I find it telling that when Trump announced he has COVID-19, many people assumed he was lying. I realize that’s because he’s a compulsive liar, but I think it also speaks to the larger milieu we find ourselves in – we don’t know what’s true anymore. And what’s so chilling is the inability to distinguish truth from untruth is by design as I learned recently from watching the documentary/drama The Social Dilemma. I’m going to quote from the film so if you’d rather be surprised, stop reading here.

An idea I hadn’t considered before watching The Social Dilemma is people are making money off of disinformation not only on Facebook, Twitter, Instagram, and YouTube, but also the supposed repository of truth, Google. If you google “climate change,” you’ll get different answers depending on where you live and what you searched for previously. That’s scary. It means we don’t have shared reality with one another anymore, as we’ve seen, and that creates division. There are “sheeple” and “idiots” and “people who haven’t done their own research.” There are people who’ve been “red pilled” and are “still living in the matrix.” How did we get here?

The truth is boring and doesn’t encourage engagement, whether that’s clicks or likes or comments or reshares. Misinformation spreads about six times faster on Twitter than the truth, according to a study from MIT. If Twitter cares about increasing the number of users, of getting more eyeballs to view an ad, what incentive does it have for shutting down fake news? It doesn’t. The same is true of Facebook and also YouTube. What’s even scarier is it’s easy to get brainwashed on YouTube. If you watch one conspiracy video, YouTube will recommend another and then another and then another until you’re convinced that the world really is flat. That’s exactly what happened to basketball player Kyrie Irving. He publicly said the Earth was flat and then later apologized, offering this explanation: “You click a YouTube link and it’s like how deep does the rabbit hole go? You start telling all your friends, ‘Did you see that? Watch this video.’”

spiritual writer

The Earth, as seen from space. Photo by NASA on Unsplash

We don’t know what’s true because there’s so much disinformation flying around and it’s easy to fall for fake news. I know I have. For instance, when the pandemic first hit, I saw a picture floating around saying dolphins returned to the Venice canals and repeated that to a friend. However, it wasn’t true – the picture came from the coast of Sardinia. Yes, sharing that fake news didn’t hurt anyone, but we’re not always so lucky. Early investor in Facebook Roger McNamee said, “If you want to control the population of a country, there’s never been a more effective tool than Facebook.”

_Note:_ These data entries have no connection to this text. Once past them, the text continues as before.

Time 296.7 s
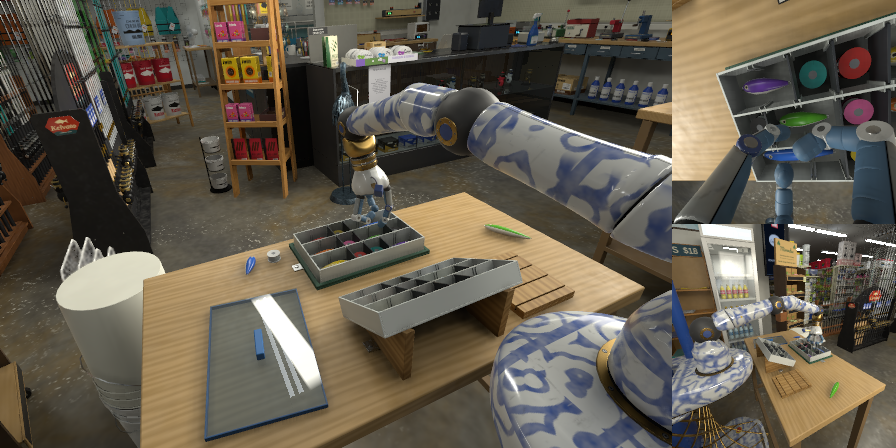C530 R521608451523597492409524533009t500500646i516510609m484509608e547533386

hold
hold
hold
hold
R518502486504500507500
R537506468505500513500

Y’all. That’s scary. And we’ve seen this already in the U.S. with the role Facebook played in the 2016 elections. It also happened in Myanmar with the ethnic cleansing of the Rohingya Muslims. The U.N. said Facebook had a “determining role” in whipping up anger against the minority group.

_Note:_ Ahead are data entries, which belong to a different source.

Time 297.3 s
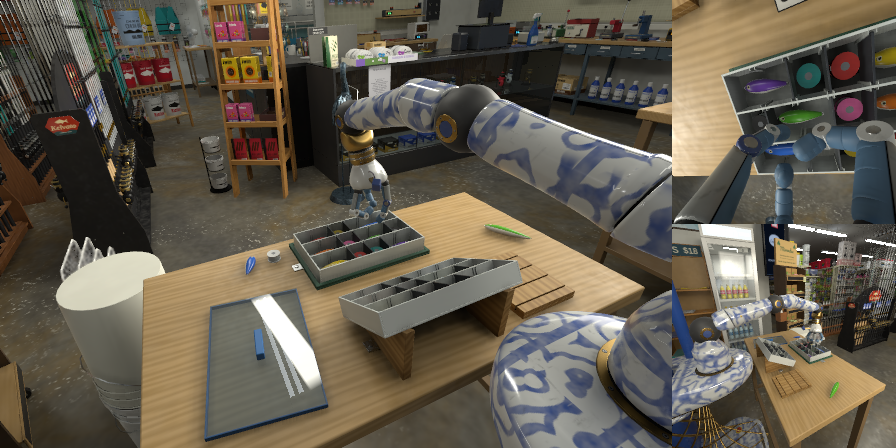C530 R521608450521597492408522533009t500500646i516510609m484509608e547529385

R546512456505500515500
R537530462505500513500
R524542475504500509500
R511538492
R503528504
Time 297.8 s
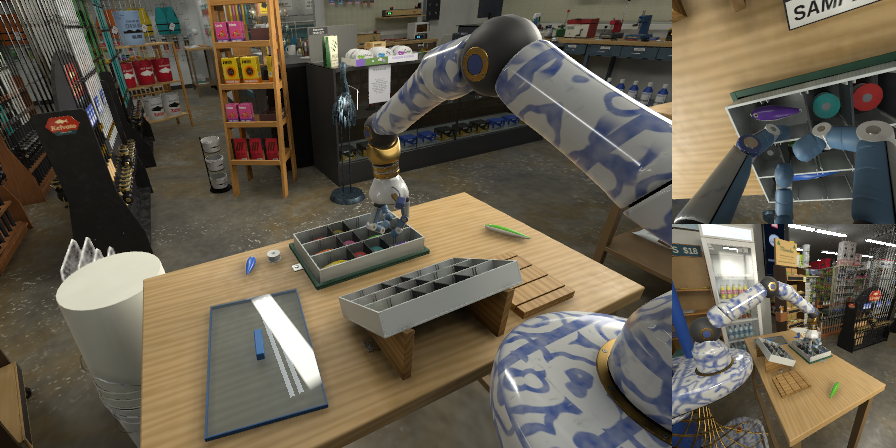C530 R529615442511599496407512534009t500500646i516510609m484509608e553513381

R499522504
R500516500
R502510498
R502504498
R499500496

Facebook, Twitter, YouTube, Instagram, all of it, are directly affecting our lives: how we think, how we vote, and also how we behave. That’s a lot of power in the hands of companies that are unregulated. Clearly the tech giants need government oversight but also, we can mitigate some of the effects by turning off all notifications on our phones so that we’re not constantly checking them. A former YouTube employee also said don’t watch YouTube’s recommendations and instead search for and choose videos yourself.

spiritual writing

Turn off notifications on these babies. Photo by dole777 on Unsplash

Lastly, I think something needs to be said about the mind itself. Many spiritual people think they know “the truth” because they meditate, they’re tapping into their intuition, they’re aligned with the source of all knowledge. According to my spiritual philosophy, there is such a thing as immutable truth, as absolute truth. That “thing,” or entity really, is Brahma, which is a combination of the consciousness that pervades the universe as well as the creative force that pervades the universe. Everything else is a relative truth.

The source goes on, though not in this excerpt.